How could you create artificial gravity?

April 25th, 2012Top Story

How could you create artificial gravity?

By Esther Inglis-Arkell

How could you create artificial gravity?Why do people in space shows like Star Trek and Star Wars walk around in space ships instead of floating in microgravity? No floating budget. But what's the in-story reason? Artificial gravity. Every sci-fi show has it. How can we?

It turns out that it's really hard to film things in space. The artfully arranged food on the craft services table floats away and no production can possibly carry on under those conditions. Space-based entertainment has almost always been filmed on the ground — and this helps, because it allows the actor's muscles to keep from atrophying, their blood pressure from getting screwed up, their bodily fluids to stay where evolution intended them to stay, and their bones from becoming brittle and fragile.

The lack of gravity seriously messes your body up, and so if we are going out into space for any length of time, we'll have to devise a way to simulate the gravity we have on Earth. The question is, how do we do that? Plenty of people have thought the problem over, and here are the major suggestions.

Spinning the Ship

How could you create artificial gravity? Sometimes the simple solutions are the best. Not necessarily in this case, but definitely sometimes. As some people have noticed, an elevator going up will let them feel pressure, just for a moment, on their legs. As an elevator goes down, they feel weightless for a moment as it drops. Simple, constant acceleration, has the same effect as gravity in a closed environment.

But of course, linear motion is tough when it comes to that - you'd have to plan your trips so that you're accelerating half way there and then turning around and decelerating the other half of the way. So instead of linear motion, a space ship can engage in circular motion. Swing a bucket full of water in a circle around you, and the water will stay in the bucket as if held there by gravity. It doesn't even much matter what direction the bucket moves, as long as it moves in a circle fast enough. The water is always being pulled inwards, toward the center of the circle and so it always stays flattened, feeling itself being pushed outwards.

Build a giant ring of a space ship, and make that ship move in a constant circle at a constant speed, and people will always be 'flattened' against the outer edge of the ring. They will feel themselves being pushed into that out edge with a constant force. As long as the ring spins, it will approximate gravity. This might be the best reason for those spinning flying saucers in cartoons and legends. The best way for creatures to keep their native gravitational push is to spin the ring at whatever speed will compensate the force of gravity — or make up for the lack of gravity — wherever they happen to be.

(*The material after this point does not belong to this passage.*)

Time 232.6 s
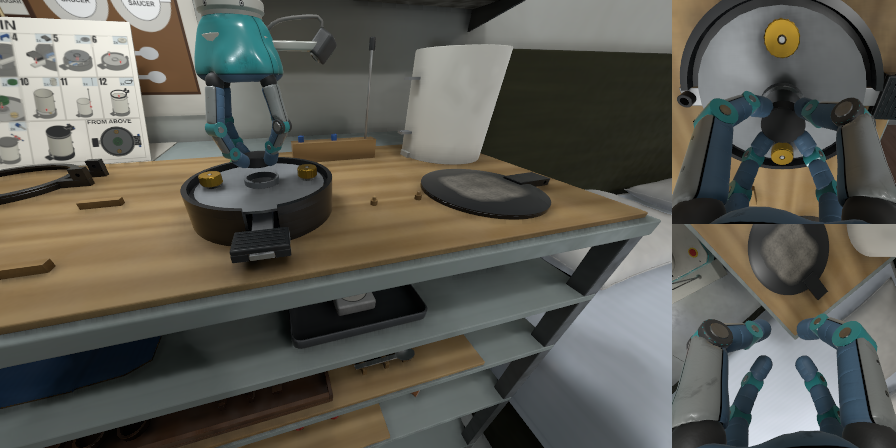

There are problems with this approach, though. The spinning ring would have to be very big, and things that fell wouldn't fall the same way they do on Earth. They would, essentially, fall a little sideways from wherever they were dropped. Still, this is a good — and basic — fix that can be adjusted to various speeds depending on the needs of its passengers.

A Portable Black Hole

Black holes are spaces where matter has gotten so dense that it collapses down into a single point. That single point is still full of matter and still exerts a gravitational pull on the universe around it. And no, they're not the evil world-killers that they're always made out to be. Our galaxy, like most galaxies, swirl around a central black hole that does us no harm whatsoever. It simply keeps our Milky Way spinning around it, and pulled toward it. A similar black hole could do the same to people on a space ship.

How could you create artificial gravity?Naturally, it wouldn't be as massive as the one in the center of the galaxy. It would, in fact, have to just be just massive enough to exert the same pull of gravity that the Earth does, without all the unfortunate bulk of the Earth. Just build a spherical craft around it — no need for aerodynamics, since you're in space — and feel yourself stuck to the middle of the ship.

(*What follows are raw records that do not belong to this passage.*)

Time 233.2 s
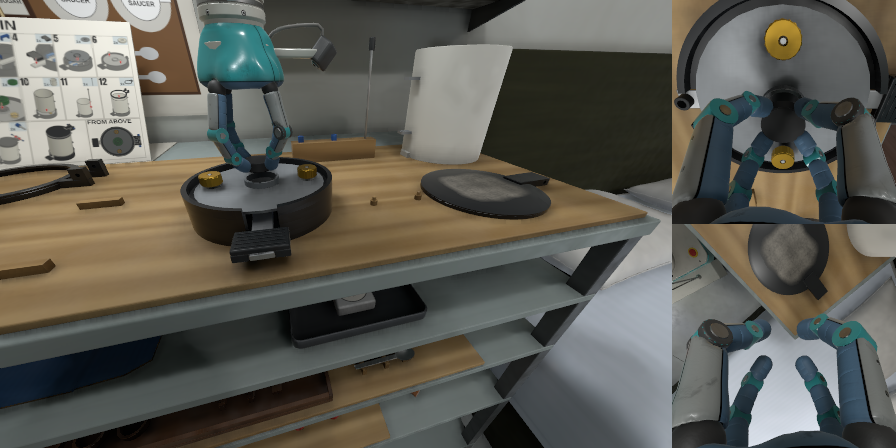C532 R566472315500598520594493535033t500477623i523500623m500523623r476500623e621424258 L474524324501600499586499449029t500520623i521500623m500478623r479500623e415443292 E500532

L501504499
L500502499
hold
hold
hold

And no one would have to worry about the ship collapsing in on itself. As long as the pinpoint black hole exerted only an Earth equivalent of gravity at the distance the ship is from it, the buildings around it would only have to be designed up to Earth's normal gravity — which is what every building on Earth already does. We would, of course, have to find a way to keep the black hole wherever we want it to be, and move it at will.

The problem is, a black hole eliminates the problem of space, but not of mass. Although a central black hole, provided it could be contained, would be ideal for space stations, it would not be ideal for space ships. Any ship that has to travel anywhere would have to drag the mass of the black hole around with it. That's no way to explore the galaxy.

Dark Matter

They say that Dark Matter, matter that we don't seem to be able to interact with in any direct way, is out there. We know it's out there because we see its gravitational effects. If this mysterious substance roams the universe, without having any effect on anything except for the gravitational pull it exerts, this would be the perfect way to get a star ship gravitated up.

The only problem? Let's run this simulation.

"Captain, we're floating! The artificial gravity unit is failing! There's a problem with the dark matter!"

"Well, can you fix it?"

"No, we can only find dark matter by its gravitational effects, so when the gravity fails, the entire artificial gravity unit disappears!"

"Well, I guess we'll just float until we die then."

A system that we can only be fixed when it's working properly already has got to be pretty maddening.

Messing Around With Relativity

How could you create artificial gravity?But enough with the practical, down-to-Earth solutions. It's time to get a little crazy, Albert-E-Style.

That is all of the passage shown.